Os dois se encararam durante algum tempo. Cebola pensou várias vezes no que faria caso reencontrasse seu outro eu. Ele devia lhe dar um grande soco? Torcer seu pescoço? Dar um belo chute no lugar mais doloroso do corpo dele? No fim das contas ele não fez nada, pois sua raiva já tinha sido dissipada.

Os dois se olharam por um tempo, um analisando o outro. Inicialmente seu duplo parecia com ele perfeitamente. Depois começou a mudar, como se fossem duas imagens se sobrepondo. Ele estava recuperando sua antiga aparência do mundo alternativo. Será que ele também estava mudando? Após um momento de silêncio desconfortável, seu duplo falou.

— Me desculpe. Sei que não devia ter feito aquilo e você foi muito prejudicado...

— Mas tá tudo de boa agora.

— Eu não estraguei sua vida em nada, isso posso te garantir.

— Também não estraguei sua vida e ela tá até melhor que antes. Eu deixei tudo explicado pra você saber todos os detalhes, você vai ver quando voltar.

— Ele está dizendo a verdade. – Paradoxo confirmou. – Esse rapaz fez muitas mudanças positivas em sua vida.

— Eu acredito. Vamos, estou pronto.

Toda aquela calma e boa vontade para ir embora surpreendeu o rapaz, mas ele resolveu não fazer muitas perguntas. O simples fato do seu duplo destrocar de lugar com ele sem protestos já era uma bênção.

— Tem mais uma coisa: dá uma chance pra Mônica alternativa. Você não faz ideia de como ela é incrível, cara! Se deixar ela escapar, vai se arrepender pelo resto da vida.

Os olhos do outro se iluminaram.

— Acha mesmo que ela tá igual a daqui?

— No que realmente importa, sim. Se você não se importar dela ficar brava de vez em quando...

— Claro que não! Ela fica linda quando tá zangada!

— E não é?

Paradoxo ergueu o relógio, pronto para levar o duplo embora. Antes de ir, o Cebola alternativo disse.

— Então é isso, cara. Adeus.

— Adeus.

— Sem ressentimentos?

— Tô de boa. – o outro sorriu.

Paradoxo acionou o relógio e os dois desapareceram dali. Sentindo-se feliz da vida, Cebola se jogou na cama dando uma risada satisfeita. Tudo ia voltar ao normal e até ficar melhor do que antes.

Alguém bateu na porta e ele mandou entrar. Era Maria Cebolinha, para sua surpresa. Ela nunca batia antes de entrar no seu quarto.

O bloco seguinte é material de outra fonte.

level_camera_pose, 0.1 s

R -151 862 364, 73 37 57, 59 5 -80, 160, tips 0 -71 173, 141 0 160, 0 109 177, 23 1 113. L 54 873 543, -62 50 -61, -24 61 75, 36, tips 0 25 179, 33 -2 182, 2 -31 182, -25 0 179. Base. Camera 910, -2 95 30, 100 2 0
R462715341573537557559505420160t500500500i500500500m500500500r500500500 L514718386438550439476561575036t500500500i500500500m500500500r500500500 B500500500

— Cebola, do que você tá rindo tão alto? – a menina perguntou com a voz baixa e timidamente, deixando-o preocupado com o que seu duplo teria feito para tê-la deixado assim.

— Nada não, baixinha. – ele a pegou no colo e deu um grande beijo na sua bochecha. Como ele sentiu falta daquela pestinha! – Você não quer brincar um pouco? Eu até brinco de boneca se você quiser.

Os olhos da menina brilharam.

— Com os ursinhos Bilu também?

— Demorô!

Eles foram para o quarto da menina e brincaram muito. Até Floquinho entrou na brincadeira e pulou em cima do rapaz lambendo seu rosto e abanando o rabo.

— E aí, amigão? – Ele abraçou o cachorro sentindo muitas saudades e pelo visto, o sentimento era recíproco.

— Oh, ele tá chegando perto de você agora!

— E antes não tava? – perguntou surpreso.

— Não, né? Ele só rosnava, mostrava os dentes e teve um dia que quase mordeu a sua mão.

— Acho que foi só uma fase. Agora tá tudo bem. – disse esfregando a barriga do cachorro.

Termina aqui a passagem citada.